Taking time to smell the peonies
Meagan Duhamel and her partner Eric Radford are among the top figure skating pairs in Canada. The pair became silver medalists at the 2014 Sochi Winter Olympic Games and recently won gold at the ISU Grand Prix of Figure Skating Championship event in Nagano, Japan, in November 2015. Aside from being a dedicated athlete, Duhamel is also dedicated vegan and certified holistic nutritionist who enjoys yoga and trips to the spa. The 2018 Winter Olympic Games in PyeongChang are a long-term goal, Duhamel says, “But we’re really trying to stay focused in the moment.”
How do you incorporate relaxation into your training program?
I do yoga. I try to go twice a week, but usually it’s once a week. I really love yoga actually – I want to study and become a yoga instructor after I’m finished skating. [It’s] really good for me for keeping calm and also for a low-resistance training.
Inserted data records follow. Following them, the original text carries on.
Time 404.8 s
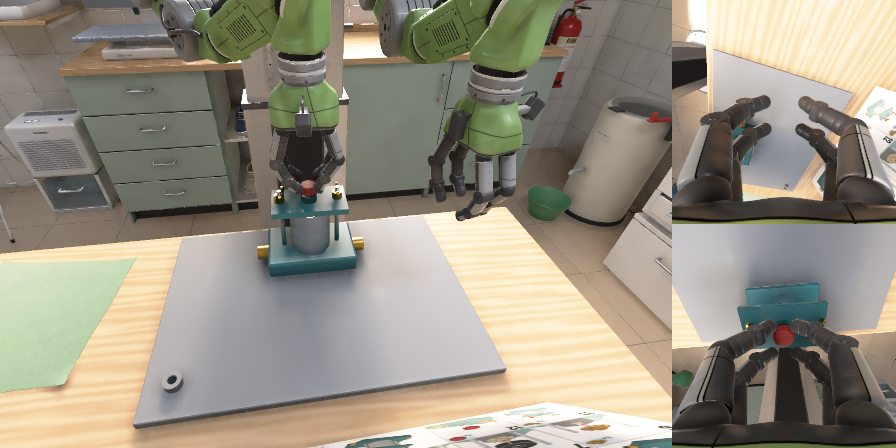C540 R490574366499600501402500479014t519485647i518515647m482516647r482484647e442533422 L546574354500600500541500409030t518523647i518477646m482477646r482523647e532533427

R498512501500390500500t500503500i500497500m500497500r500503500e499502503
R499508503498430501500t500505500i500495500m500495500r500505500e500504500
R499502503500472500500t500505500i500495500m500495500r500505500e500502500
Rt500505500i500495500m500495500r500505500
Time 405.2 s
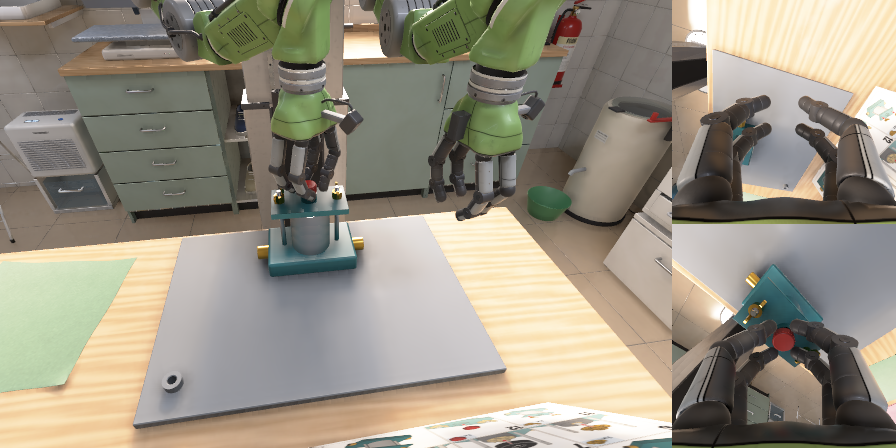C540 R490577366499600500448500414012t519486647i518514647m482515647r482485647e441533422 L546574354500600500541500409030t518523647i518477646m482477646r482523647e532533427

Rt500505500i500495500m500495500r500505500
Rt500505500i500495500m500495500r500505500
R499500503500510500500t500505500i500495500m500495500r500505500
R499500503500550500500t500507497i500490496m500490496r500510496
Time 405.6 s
I also get a massage twice a week from the sports massage therapist and I work regularly with osteopaths and acupuncturists as well.
How do you deal with falling during a routine, mentally and emotionally?
In competition that’s the hardest thing – once you make a mistake – smiling and continuing, because that’s what you have to do. You have to pretend like it never happened. And that comes from training. When we’re at home and we’re training, and we’re doing a run-through of our short program or our long program, if we make a mistake, we’re not allowed to stop. We have to finish. We really try to mentally block out any mistake that’s happened and move on to the next thing, because you can still have a really great performance even if you have a mistake.
Do you find that it carries over into your life, being able to deal with disappointments and failures?
I definitely think it does. Skating has taught me, from such a young age, about how to recover, how to rebound quickly. There’s no time to sulk or to be upset about something and I think mentally, skating has taught me to always look for the next thing to do, look for the next thing I can do well. And then you don’t dwell on something that went wrong. Especially when you’re in a four-minute-long program. As soon as I make a mistake I’m thinking, ‘OK, what can I do better to gain more points later in the program?’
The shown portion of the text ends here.